F. Compare Samples to Each Other

...continued from Alpha Diversity

  • Set up a parameter file for a workflow script
  • Use a workflow script
  • Perform multiple rarefactions at an even depth
  • Calculate beta diversity metrics for between-sample comparisons
  • Visualize the results of beta diversity analysis

Beta diversity is a term for the comparison of samples to each other. A beta diversity metric does not calculate a value for each sample. Rather, it calculates a distance between a pair of samples. If you have many samples (in this tutorial we have nine samples), a beta diversity metric will return a matrix of the distances of all samples to all other samples.

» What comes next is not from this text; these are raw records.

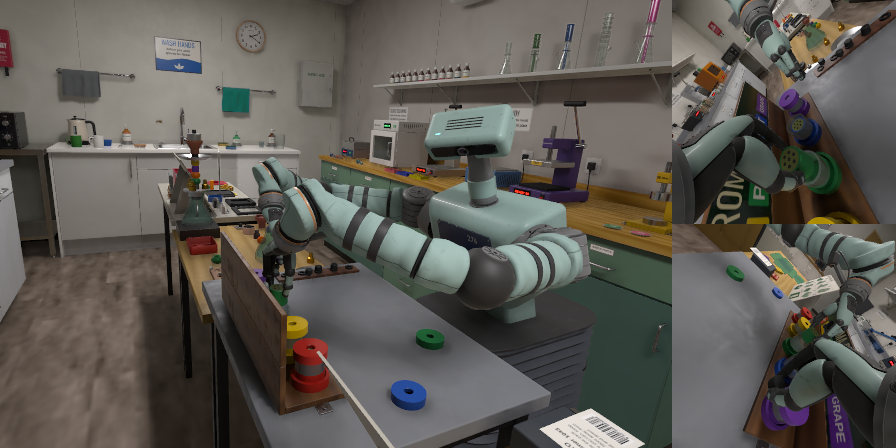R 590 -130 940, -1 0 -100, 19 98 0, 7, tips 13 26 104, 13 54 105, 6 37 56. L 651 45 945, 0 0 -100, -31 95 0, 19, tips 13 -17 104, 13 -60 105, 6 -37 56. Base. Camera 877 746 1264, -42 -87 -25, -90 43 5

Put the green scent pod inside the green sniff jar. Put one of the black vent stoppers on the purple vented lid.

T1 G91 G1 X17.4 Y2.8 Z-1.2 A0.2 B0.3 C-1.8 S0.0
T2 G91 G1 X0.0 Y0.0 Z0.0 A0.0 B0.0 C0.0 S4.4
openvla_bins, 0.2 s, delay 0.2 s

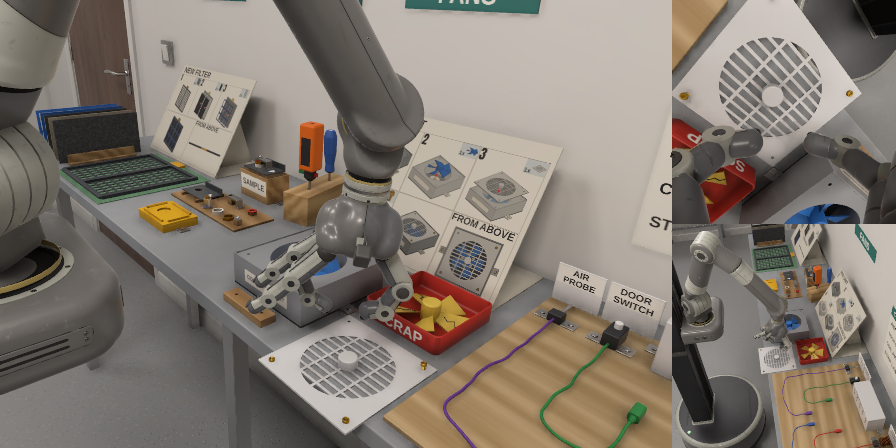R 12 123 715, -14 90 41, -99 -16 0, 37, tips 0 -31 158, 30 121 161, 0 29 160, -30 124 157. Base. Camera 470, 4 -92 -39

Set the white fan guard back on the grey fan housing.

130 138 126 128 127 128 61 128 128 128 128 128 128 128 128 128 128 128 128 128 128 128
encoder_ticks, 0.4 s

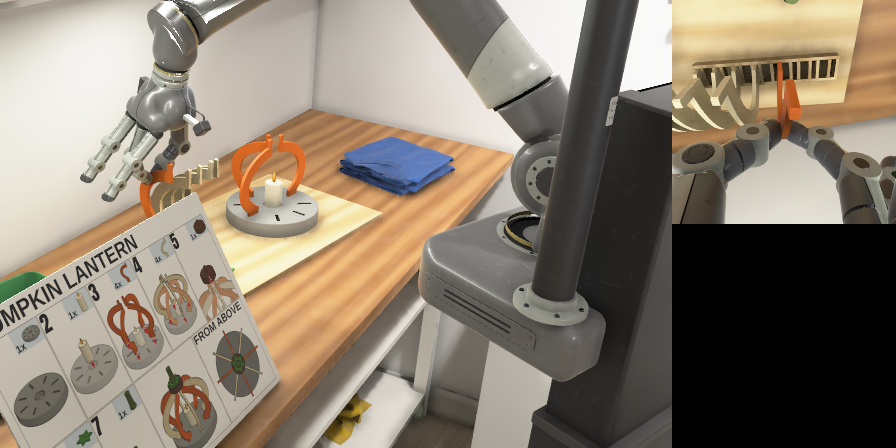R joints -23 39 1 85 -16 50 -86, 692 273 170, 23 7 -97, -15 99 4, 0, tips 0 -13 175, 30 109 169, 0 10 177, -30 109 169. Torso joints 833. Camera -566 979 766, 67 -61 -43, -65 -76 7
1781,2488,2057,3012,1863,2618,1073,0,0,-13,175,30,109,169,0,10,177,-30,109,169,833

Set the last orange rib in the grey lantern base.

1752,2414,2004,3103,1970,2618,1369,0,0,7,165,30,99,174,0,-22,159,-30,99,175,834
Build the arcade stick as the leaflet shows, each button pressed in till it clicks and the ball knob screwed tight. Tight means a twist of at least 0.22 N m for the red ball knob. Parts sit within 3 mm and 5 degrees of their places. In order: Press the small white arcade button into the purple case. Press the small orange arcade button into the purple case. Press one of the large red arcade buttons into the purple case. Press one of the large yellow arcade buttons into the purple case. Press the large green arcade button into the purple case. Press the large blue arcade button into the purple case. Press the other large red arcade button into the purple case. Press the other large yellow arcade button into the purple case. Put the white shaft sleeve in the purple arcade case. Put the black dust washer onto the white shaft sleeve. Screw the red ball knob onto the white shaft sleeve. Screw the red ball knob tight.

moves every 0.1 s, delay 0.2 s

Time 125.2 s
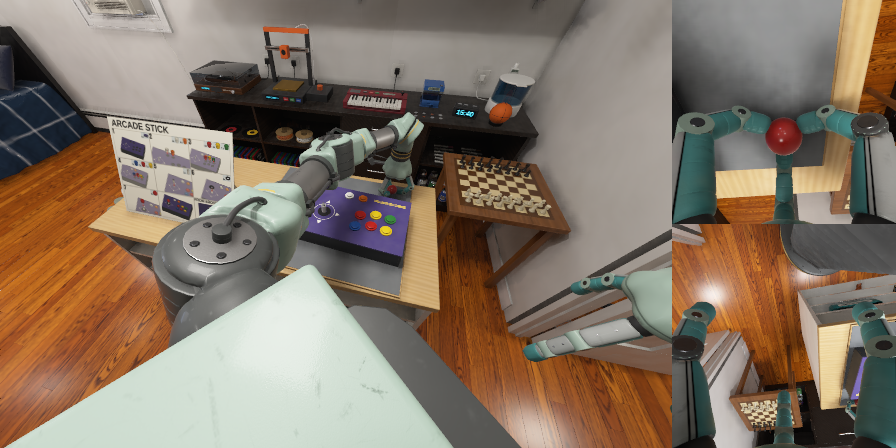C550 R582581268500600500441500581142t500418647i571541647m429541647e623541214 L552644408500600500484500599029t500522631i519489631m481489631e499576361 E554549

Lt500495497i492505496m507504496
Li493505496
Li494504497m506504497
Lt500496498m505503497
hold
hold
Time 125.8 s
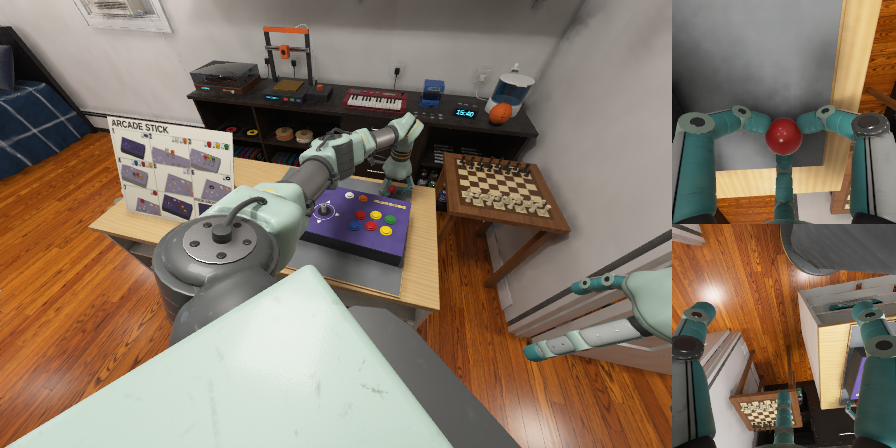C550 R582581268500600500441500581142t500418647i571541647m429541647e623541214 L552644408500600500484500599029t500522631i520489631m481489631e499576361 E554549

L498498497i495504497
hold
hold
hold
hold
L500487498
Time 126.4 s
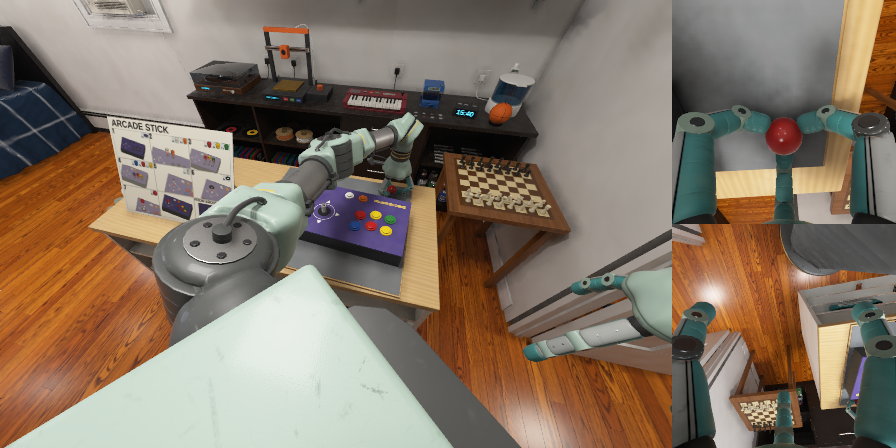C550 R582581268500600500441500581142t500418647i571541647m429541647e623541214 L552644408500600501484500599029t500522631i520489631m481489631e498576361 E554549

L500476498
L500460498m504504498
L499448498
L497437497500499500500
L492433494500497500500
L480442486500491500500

If you have experience in phylogenetics, you may know that a distance matrix can be visualized as a tree. Distance matrices can also be visualized as a graph of points, a network, or any other creative method you can come up with. In this tutorial, we'll use principal coordinates analysis to visualize distances between samples on an x-y-z plot.

Sequencing depth can have an effect on beta diversity analysis, just as it does on alpha diversity. The effect of sequencing depth is not as easy to visualize, and it depends a lot on what distance metric you chose. The safest bet is always to chose a single sequencing depth that is less than the total number of sequences in your smallest sample, and rarefy all your samples at that same depth.  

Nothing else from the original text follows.